Como un presagio, los pájaros de este Aviario picotean mordiendo al viento. Pareciera que el alma se les sale del cuerpo. Anuncian con aliento muy fuerte el vendaval. El aire es el medio propio de quienes vuelan; también de los olores, del color y de las vibraciones, esas hebras invisibles que se enredan entre el cielo y la tierra. Me formo en la cabeza un mapa que traza la historia de los pájaros de Julieta. Hay nidos y casas a medio hacer que me recuerdan eso que dijo Damaris, otra que voló desde las orillas de una isla del norte. Me lo repito bien bajito, como un secreto o una maldición: “En el hueco/ de la mano/ como un pájaro/ el miedo hace/ su pequeño nido.” [1]

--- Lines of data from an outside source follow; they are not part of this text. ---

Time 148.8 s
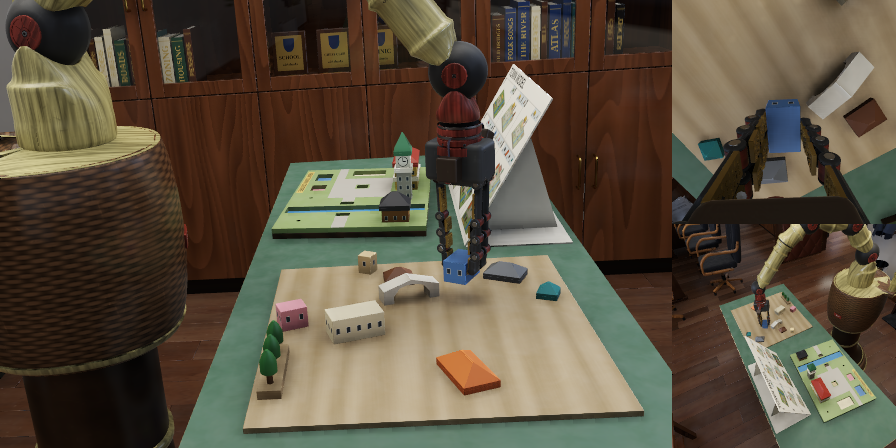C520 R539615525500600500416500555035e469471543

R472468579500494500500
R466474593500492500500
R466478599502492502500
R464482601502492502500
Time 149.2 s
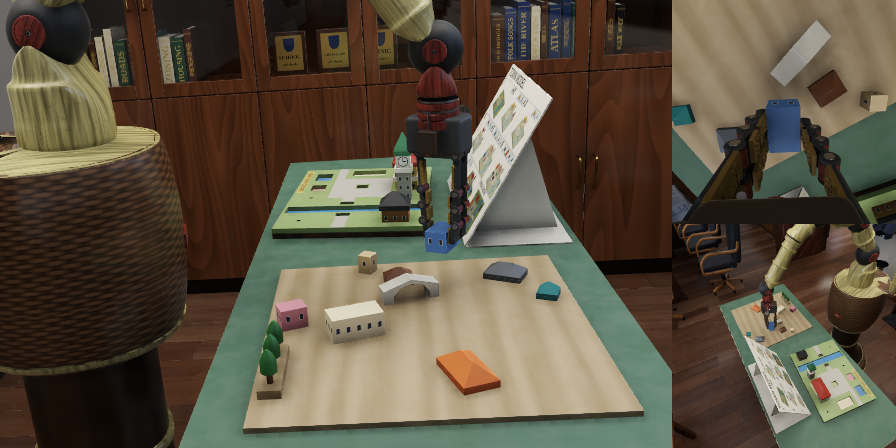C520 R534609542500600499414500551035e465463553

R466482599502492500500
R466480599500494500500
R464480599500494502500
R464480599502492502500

Entonces, con los dedos torcidos, abro mi mano e imagino la trayectoria sobre este mapa que marca el punto de despegue. Es un nido que no vuelve a dar abrigo. Sus esquinas están podridas de cloro y sangre seca. Miro por las ventanas de estos nidales y se repiten las imágenes: alas rotas, el rostro moribundo de un mirlo, la caja vacía de su pecho. Oculta bajo los bordes oscurecidos de los árboles, se escucha, como un chirrido ensordecedor, la invocación a cortar las arterias, a quebrarse la espalda, para llegar así a la médula del dolor. “Si emprendes el vuelo/ mi casa se abrirá en dos” (19), anuncia el chirrido. Desde la cima de los árboles negros, pájaros con pecho de fuego levitan sobre tierra-vereda-calles. “Cuando dejemos de ser gorriones/ vamos a quemar las nubes” (13), dicen. De esta manera, el mapa también se quema. Alienta el vuelo de esta ave migratoria y su pecho va trazando la herida ascendente. Desde ahí, la memoria mana con la fluidez de la sangre.

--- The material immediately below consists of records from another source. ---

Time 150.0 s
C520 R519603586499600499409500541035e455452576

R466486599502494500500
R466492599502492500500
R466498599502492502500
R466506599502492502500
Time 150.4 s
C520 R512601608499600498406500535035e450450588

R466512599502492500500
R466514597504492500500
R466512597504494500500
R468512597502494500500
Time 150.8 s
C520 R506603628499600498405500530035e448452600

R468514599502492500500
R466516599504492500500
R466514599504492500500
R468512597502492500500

Me acuerdo del nido de la colibrí en la montaña. Antes de dormir, me contaba de otros pájaros con cara de humanidad. Tue-tue tue-tue, cantan lejos de las alturas. Les escucho por entre la bruma costera. Anuncian augurios en un lenguaje atravesado por el viento y la humedad. La sangre escurre. Me acuerdo otra vez de un pajarito en los pasillos de un edificio viejo. Me acuerdo de esta estrategia de vuelo, del aire como casa, cruzada en cada ojo de viento por la escritura. Me acuerdo de pequeñas aves que cantaban canciones de adolescentes. Me acuerdo que, enfrentadas a las imágenes, al fin estábamos rotas y las jaulas también.
Las Cruces, 25 de enero de 2020
[1] Del poema “En la casa del miedo”, de Damaris Calderón.